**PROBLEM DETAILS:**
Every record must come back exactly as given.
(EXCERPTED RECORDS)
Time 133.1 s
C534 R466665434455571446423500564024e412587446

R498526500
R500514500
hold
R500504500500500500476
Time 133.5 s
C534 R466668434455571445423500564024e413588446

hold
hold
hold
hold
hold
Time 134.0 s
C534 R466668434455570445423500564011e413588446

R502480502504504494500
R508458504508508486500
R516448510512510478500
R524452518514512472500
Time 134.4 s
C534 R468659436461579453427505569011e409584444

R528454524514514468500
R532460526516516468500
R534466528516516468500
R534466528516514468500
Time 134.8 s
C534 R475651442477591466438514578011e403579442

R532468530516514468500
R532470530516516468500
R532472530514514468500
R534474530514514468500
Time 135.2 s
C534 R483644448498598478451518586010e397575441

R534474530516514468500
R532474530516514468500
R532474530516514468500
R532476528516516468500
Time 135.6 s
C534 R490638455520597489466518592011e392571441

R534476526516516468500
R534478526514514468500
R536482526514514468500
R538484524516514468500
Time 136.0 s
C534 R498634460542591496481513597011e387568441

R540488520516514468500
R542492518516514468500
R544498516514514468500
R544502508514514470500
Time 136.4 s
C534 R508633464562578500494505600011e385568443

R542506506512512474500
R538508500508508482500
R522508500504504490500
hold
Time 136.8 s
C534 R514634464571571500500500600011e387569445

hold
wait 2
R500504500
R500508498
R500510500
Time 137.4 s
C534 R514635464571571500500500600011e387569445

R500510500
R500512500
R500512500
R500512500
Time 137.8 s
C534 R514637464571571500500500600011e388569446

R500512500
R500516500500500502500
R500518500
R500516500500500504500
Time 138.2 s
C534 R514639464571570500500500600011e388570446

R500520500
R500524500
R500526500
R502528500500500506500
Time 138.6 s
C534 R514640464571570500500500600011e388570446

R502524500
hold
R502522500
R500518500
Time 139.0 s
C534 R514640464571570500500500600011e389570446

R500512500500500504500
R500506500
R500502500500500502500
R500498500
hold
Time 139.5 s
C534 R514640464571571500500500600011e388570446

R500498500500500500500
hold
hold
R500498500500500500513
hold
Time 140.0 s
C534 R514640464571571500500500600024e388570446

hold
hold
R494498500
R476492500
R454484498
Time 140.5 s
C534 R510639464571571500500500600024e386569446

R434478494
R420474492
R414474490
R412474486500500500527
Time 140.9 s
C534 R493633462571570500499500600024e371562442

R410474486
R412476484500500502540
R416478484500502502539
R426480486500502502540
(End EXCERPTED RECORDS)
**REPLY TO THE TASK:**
Time 133.1 s
C534 R466665434455571446423500564024e412587446

R498526500
R500514500
hold
R500504500500500500476
Time 133.5 s
C534 R466668434455571445423500564024e413588446

hold
hold
hold
hold
hold
Time 134.0 s
C534 R466668434455570445423500564011e413588446

R502480502504504494500
R508458504508508486500
R516448510512510478500
R524452518514512472500
Time 134.4 s
C534 R468659436461579453427505569011e409584444

R528454524514514468500
R532460526516516468500
R534466528516516468500
R534466528516514468500
Time 134.8 s
C534 R475651442477591466438514578011e403579442

R532468530516514468500
R532470530516516468500
R532472530514514468500
R534474530514514468500
Time 135.2 s
C534 R483644448498598478451518586010e397575441

R534474530516514468500
R532474530516514468500
R532474530516514468500
R532476528516516468500
Time 135.6 s
C534 R490638455520597489466518592011e392571441

R534476526516516468500
R534478526514514468500
R536482526514514468500
R538484524516514468500
Time 136.0 s
C534 R498634460542591496481513597011e387568441

R540488520516514468500
R542492518516514468500
R544498516514514468500
R544502508514514470500
Time 136.4 s
C534 R508633464562578500494505600011e385568443

R542506506512512474500
R538508500508508482500
R522508500504504490500
hold
Time 136.8 s
C534 R514634464571571500500500600011e387569445

hold
wait 2
R500504500
R500508498
R500510500
Time 137.4 s
C534 R514635464571571500500500600011e387569445

R500510500
R500512500
R500512500
R500512500
Time 137.8 s
C534 R514637464571571500500500600011e388569446

R500512500
R500516500500500502500
R500518500
R500516500500500504500
Time 138.2 s
C534 R514639464571570500500500600011e388570446

R500520500
R500524500
R500526500
R502528500500500506500
Time 138.6 s
C534 R514640464571570500500500600011e388570446

R502524500
hold
R502522500
R500518500
Time 139.0 s
C534 R514640464571570500500500600011e389570446

R500512500500500504500
R500506500
R500502500500500502500
R500498500
hold
Time 139.5 s
C534 R514640464571571500500500600011e388570446

R500498500500500500500
hold
hold
R500498500500500500513
hold
Time 140.0 s
C534 R514640464571571500500500600024e388570446

hold
hold
R494498500
R476492500
R454484498
Time 140.5 s
C534 R510639464571571500500500600024e386569446

R434478494
R420474492
R414474490
R412474486500500500527
Time 140.9 s
C534 R493633462571570500499500600024e371562442

R410474486
R412476484500500502540
R416478484500502502539
R426480486500502502540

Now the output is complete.